Thursday 9 January 2014

Other MB work

I'm still looking for the Microvision ROMs - hopefully I can get some of the early dumps that some of our technical geniuses have done.  Apparently the MESS Microvision emulation does work - to some extent anyway, and browsing that source my interpretation of the controller and theirs aren't that different.

There's two methods. The TMS1000 patent describes a method of testing the chips by dumping the ROMs serially. It was known this was possible, but not how to do it, but it seems it has been figured out.

The second is direct examination - taking the top off the chip, scanning it at high resolution and converting that to binary code - the picture is a TMS1100 die.

It would be great if the Microvision stuff was dumped - it's one of the few last old machines that hasn't been dumped yet. Not that anyone would really want to play the games, it's more of a preservation thing.

Reading the MESS source also revealed the clock speeds. I have had a problem with this, because whilst the TMS1000 data book is very informative on coding, it's not on the physical hardware, I couldn't find a clock speed descriptor (the clock circuit values are on Dan Boris' circuit).

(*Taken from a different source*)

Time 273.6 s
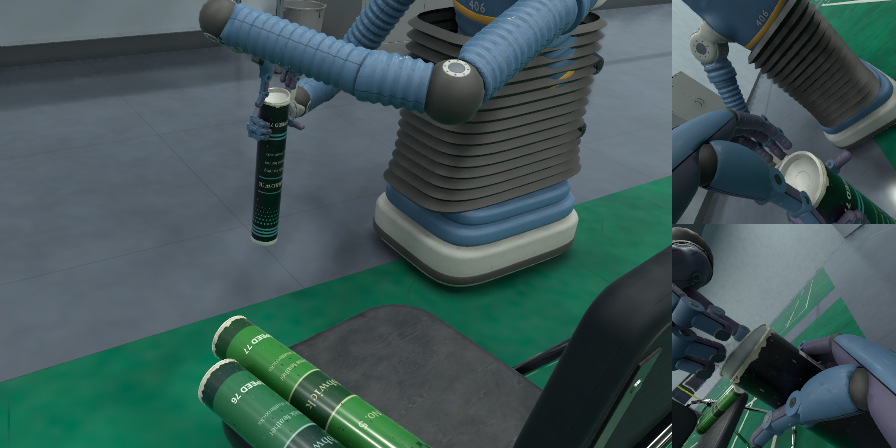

In practice, it varies, there are 300Khz, 500Khz and 550Khz clock speeds, which correspond to 50Khz, 83Khz and 92Khz instructions per second (every TMS1x00 instruction takes 6 clocks).

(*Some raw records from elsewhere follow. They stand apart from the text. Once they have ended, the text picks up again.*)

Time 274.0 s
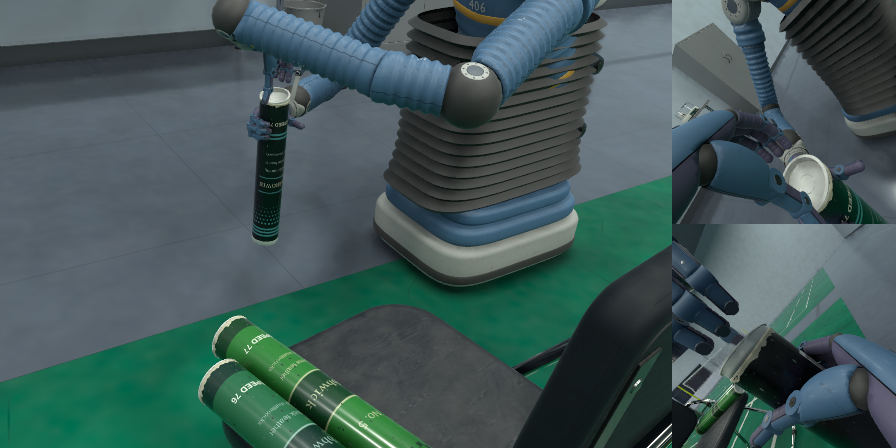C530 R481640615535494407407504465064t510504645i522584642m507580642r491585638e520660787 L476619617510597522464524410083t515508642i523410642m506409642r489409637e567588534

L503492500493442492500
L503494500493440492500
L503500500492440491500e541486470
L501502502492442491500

An early example of over clocking. The data book says that fOsc (the clock) has a maximum speed of 350Khz,  on the previous page oddly it says that tc,  the instruction cycle time is 2.5us minimum (e.g. 400Khz).  I guess the Microvision coders had the same problems I did viz. simply getting LCD information to the display quickly enough uses up most of the coding time.

Though in my experiments if you only have 2 or 3 things on the screen, or a few lines, it is quick enough. The diagonal line drawing is slow because it's a pixel plot - effectively PLOT(X,Y) so for X and Y it has to convert it to a bit pattern ($8000 >> x) basically, and that's what takes the time up, not the writing to the LCD. If you have the nibble pattern already, I would reckon BlockBuster works like this for the 'wall' it's much quicker.